Memblaze PBlaze4 Specifications

  • Capacity: 800GB, 1.2TB, 1.6TB, 2.4TB, 3.2TB, 6.4TB
  • Performance
    • Sequential Read (128kb): 2.2 GB/s, 2.8 GB/s, 2.8 GB/s, 2.8 GB/s, 2.8 GB/s, 3.4 GB/s
    • Sequential Write (128kb) IOPS: 700 MB/s, 1.4 GB/s, 1.4 GB/s, 2.2 GB/s, 2.2 GB/s, 2.5 GB/s
    • Sustained Random Read (4kb) IOPS: 600k, 740k, 750k, 730k, 740k, 800k
    • Sustained Random Write (4kb) IOPS (100% span): 60k, 240k, 150k, 320k, 200k, 250k
  • Reliability
    • Lifetime Endurance (Drive Wipes per Day): 3, 4, 3, 4, 3, 3
    • Latency Read/Write: 90μs/20μs
    • Uncorrectable Bit Error Rate: < 1 sector per 10^17 bits read
    • Mean Time Between Failures: 2 million hours
  • Form Factor: 2.5” HHHL (FHHL for the 6.4TB version)
  • Interface: PCIe 3.0 x 4 (PCIe 3.0 x 8 for the 6.4TB version)
  • Protocol: NVMe
  • NAND Flash Memory: MLC
  • Operation System: RHEL, SLES, CentOS, Ubuntu, Windows Server, VMware ESXi
  • Power Consumption: <25w (<35w for the 6.4TB version)
  • Operating Temperature:
  • AIC: 0 – 55℃ ambient temperature with suggested airflow
  • 2.5’’: 0–35℃ ambient temperature with suggested airflow, 0-70℃ case temperature
  • Airflow (LFM): 300@25℃ (450@25℃ for the 6.4TB version)
  • Software Support: CLI Management Tool, OS in-box driver

Design and Build

Memblaze offers their PBlaze4 in two form factors including 2.5” SSD (PBlaze4 D750) and, in this case, a half-height half-length add-in-card form factor (PBlaze4 C750). On one side it has a silver heat sink with a dark gray cover with Memblaze branding on it.
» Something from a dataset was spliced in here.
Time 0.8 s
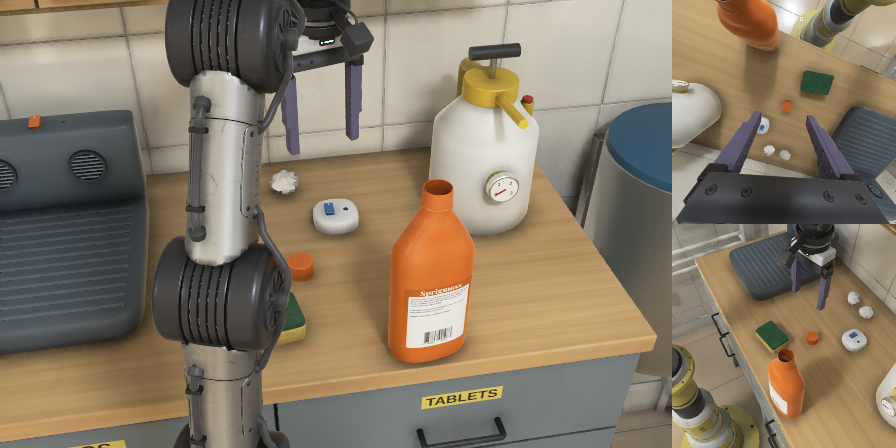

The other side is an exposed circuit board where one can see the Toshiba 15nm NAND.

The PBlaze4 uses a PCIe Gen 3 x 4 connector, while the FHHL 6.4TB version uses PCIe Gen 3 x 8.

Testing Background and Comparables

The StorageReview Enterprise Test Lab provides a flexible architecture for conducting benchmarks of enterprise storage devices in an environment comparable to what administrators encounter in real deployments. The Enterprise Test Lab incorporates a variety of servers, networking, power conditioning, and other network infrastructure that allows our staff to establish real-world conditions to accurately gauge performance during our reviews.
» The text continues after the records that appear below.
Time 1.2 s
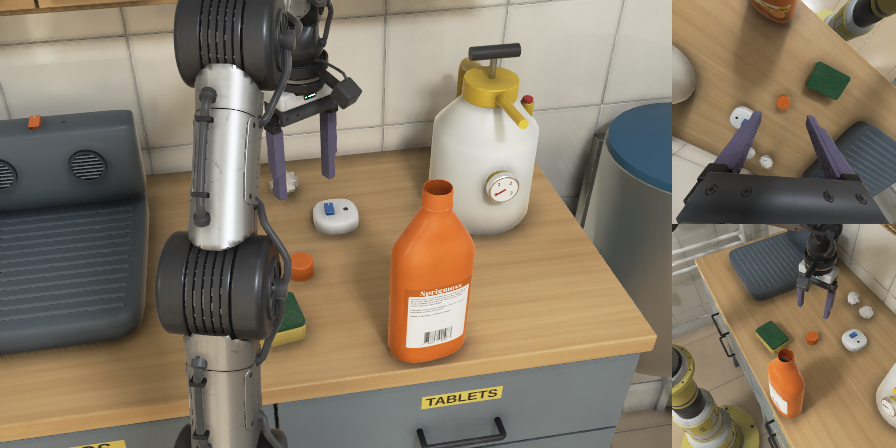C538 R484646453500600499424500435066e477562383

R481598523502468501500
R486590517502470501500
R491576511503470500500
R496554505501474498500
We incorporate these details about the lab environment and protocols into reviews so that IT professionals and those responsible for storage acquisition can understand the conditions under which we have achieved the following results. None of our reviews are paid for or overseen by the manufacturer of equipment we are testing. Additional details about the StorageReview Enterprise Test Lab and an overview of its networking capabilities are available on those respective pages.
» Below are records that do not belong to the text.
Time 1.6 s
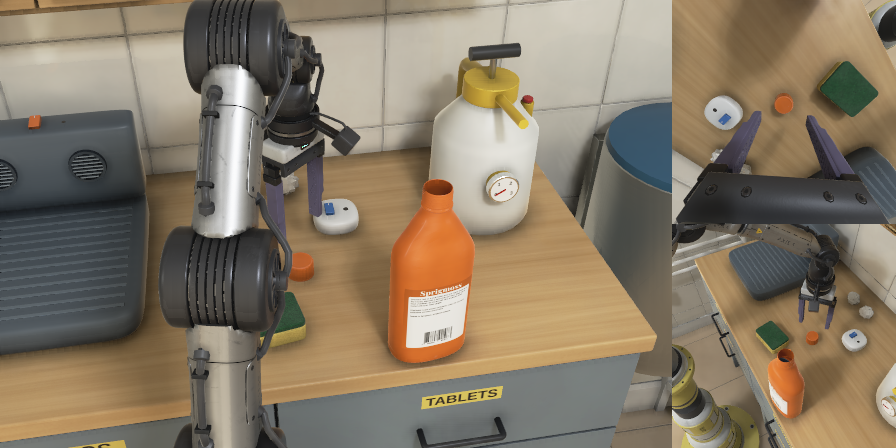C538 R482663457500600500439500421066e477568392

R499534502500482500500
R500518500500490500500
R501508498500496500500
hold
We tested the Memblaze while comparing it to the following other SSDs:

  • Intel HHHL P3608 1.6TB
  • Huawei HHHL ES3000v2 1.6TB
  • SanDisk SHHL PX600 2.6TB
  • Huawei HHHL ES3000v2 3.2TB
  • HGST HHHL SN100 3.2 TB

Application Workload Analysis

In order to understand the performance characteristics of enterprise storage devices, it is essential to model the infrastructure and the application workloads found in live production environments. Our first benchmarks for the Memblae PBlaze4 are therefore the MySQL OLTP performance via SysBench and Microsoft SQL Server OLTP performance with a simulated TCP-C workload. For our application workloads each drive will be running 2-4 identically configured VMs.

StorageReview’s Microsoft SQL Server OLTP testing protocol employs the current draft of the Transaction Processing Performance Council’s Benchmark C (TPC-C), an online transaction processing benchmark that simulates the activities found in complex application environments. The TPC-C benchmark comes closer than synthetic performance benchmarks to gauging the performance strengths and bottlenecks of storage infrastructure in database environments. Each instance of our SQL Server VM for this review uses a 333GB (1,500 scale) SQL Server database and measures the transactional performance and latency under a load of 15,000 virtual users.

When looking at SQL Server Output, the Memblaze drive had a top TPS of 3,157.235 with an aggregate of 3,157.112 TPS. The best performance came from the Huawei ES3000v2, which recorded an aggregate of 3,157.34 TPS.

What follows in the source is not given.